Multiple myeloma is rare, with approximately 34,000 new cases diagnosed in the U.S. each year. In total, the disease accounts for about 1 to 2% of all cancers diagnosed, and about 10% of all blood cancers. Multiple myeloma is more common in men than in women and tends to arise in older adults (the average age of diagnosis is 65-70).

Multiple myeloma is twice as common in the Black community and is twice as deadly in Black patients compared to White patients. Additionally, the conditions associated with the development of multiple myeloma (including monoclonal gammopathy of undetermined significance, or MGUS, the existence of an abnormal protein) are seen frequently in Black patients, according to the Multiple Myeloma Research Foundation.

Modern therapies have transformed multiple myeloma from a fatal disease to a chronic, manageable condition for many patients. Some people live 10 years or more with multiple myeloma. As with most types of cancer, early diagnosis and treatment help people live longer. Standard treatment options include targeted therapy, immunotherapy, chemotherapy, bone marrow transplant, corticosteroids, or radiation.

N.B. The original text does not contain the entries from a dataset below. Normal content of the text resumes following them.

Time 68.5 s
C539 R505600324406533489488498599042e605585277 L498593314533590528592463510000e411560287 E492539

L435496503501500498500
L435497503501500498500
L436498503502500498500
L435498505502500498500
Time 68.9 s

Living with multiple myeloma can be difficult because it’s a remitting and relapsing disease: periods of response to treatment and remission are followed by relapse. Generally, the definition of relapse in multiple myeloma is the reappearance of signs and symptoms of a disease after a period of improvement, while refractory means a disease is no longer responding to treatment, according to the International Myeloma Foundation.

Most patients will experience several remissions and several relapses throughout their disease course. That’s why after the initial treatment for multiple myeloma, follow-up care is essential. Maintenance therapy to reduce the risk of relapse, or catching relapse early, are essential steps to managing the disease. During regular check-ups, the following may be performed to check for signs of relapse:

  • Blood and urine tests.
  • Biopsies for bone-marrow evaluation.
  • Imaging scans for bone evaluation.

You may also experience symptoms when you’re relapsing, which may be similar to or different than the initial onset of multiple myeloma. Symptoms may include bone pain, broken bones from a minor injury, shortness of breath, fatigue, easily bruised skin, or extreme thirst. You may not experience any symptoms. Therefore, it’s very important not to miss your check-ups.

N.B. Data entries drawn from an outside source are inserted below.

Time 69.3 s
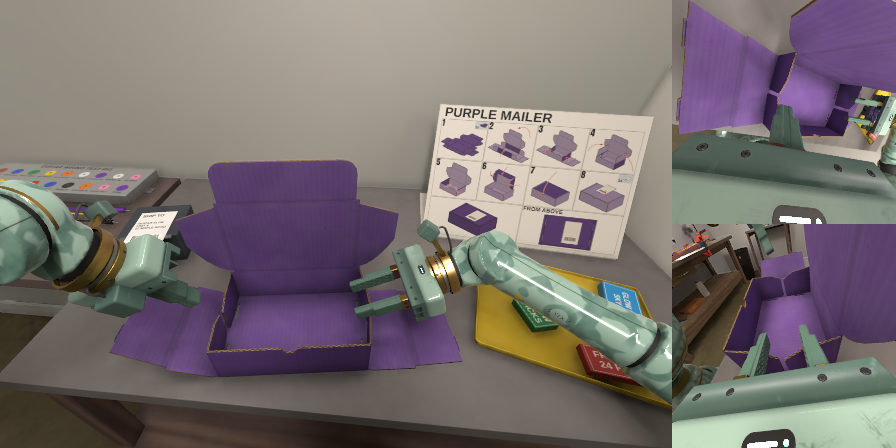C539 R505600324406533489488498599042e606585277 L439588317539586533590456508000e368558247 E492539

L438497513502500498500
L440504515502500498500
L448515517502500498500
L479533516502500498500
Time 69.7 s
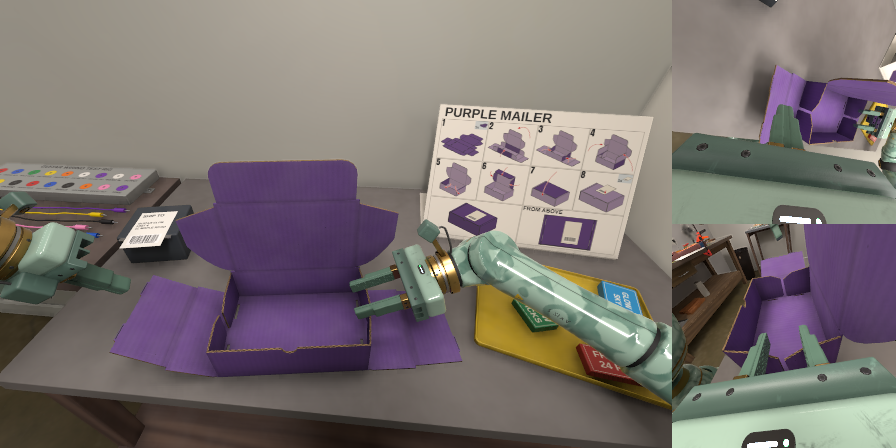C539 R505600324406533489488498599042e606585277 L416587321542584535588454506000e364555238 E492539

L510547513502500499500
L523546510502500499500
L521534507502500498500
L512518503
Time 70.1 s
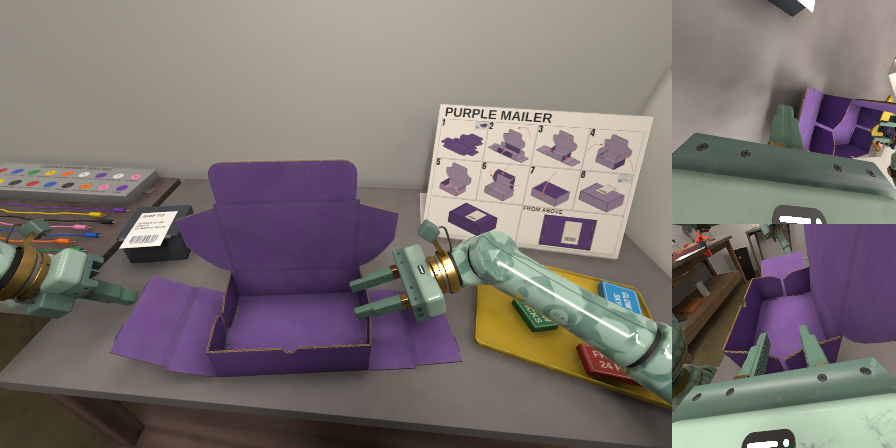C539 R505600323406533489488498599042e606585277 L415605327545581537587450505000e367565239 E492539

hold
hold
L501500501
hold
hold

Your treatment plan for relapsed multiple myeloma depends on how long your multiple myeloma has been in remission, the treatment you had before, how well the treatments you have had worked, and your general health. The approach might include:

  • Watchful waiting (for slow-progressing, stable disease).
  • The same treatment you initially had.
  • A stem cell transplant.
  • The combination of different therapies.
  • Recommendation of a clinical trial with new therapies.

Relapsed/Refractory multiple myeloma, or RRMM, describes when multiple myeloma comes back but doesn’t respond to the same therapies that worked before. It’s important to note that there’s no standard therapy approach for patients who develop the condition.

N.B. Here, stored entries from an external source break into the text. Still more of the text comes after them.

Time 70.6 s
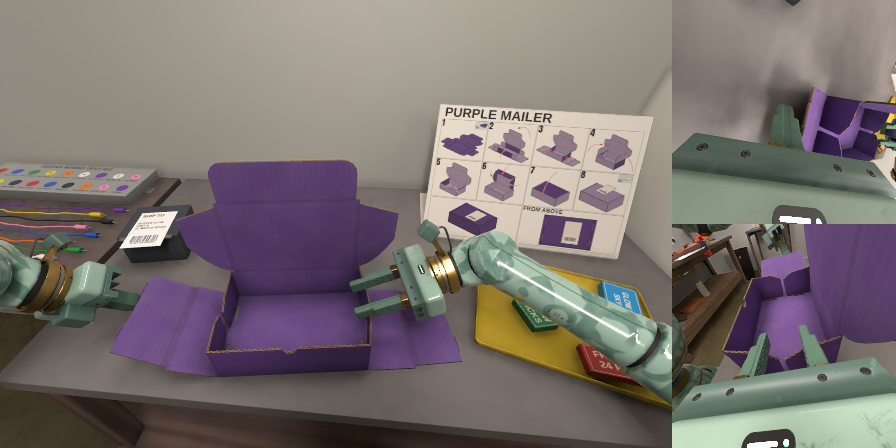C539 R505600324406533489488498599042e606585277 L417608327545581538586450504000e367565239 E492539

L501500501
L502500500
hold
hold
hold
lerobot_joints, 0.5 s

Multiple myeloma can be difficult to cope with. Knowing that it is going to come back at some point but not knowing when is especially hard. The time between remission and relapse varies from person to person. Some people have months and others have years. Paying attention to your emotional health is critical as is talking to your healthcare provider about your situation so you know what to expect.

While there’s no sure way to lower the risk of relapse, maintaining a healthy weight, getting enough rest, abstaining from smoking, getting regular physical exercise, and eating a well-rounded diet may benefit your general health.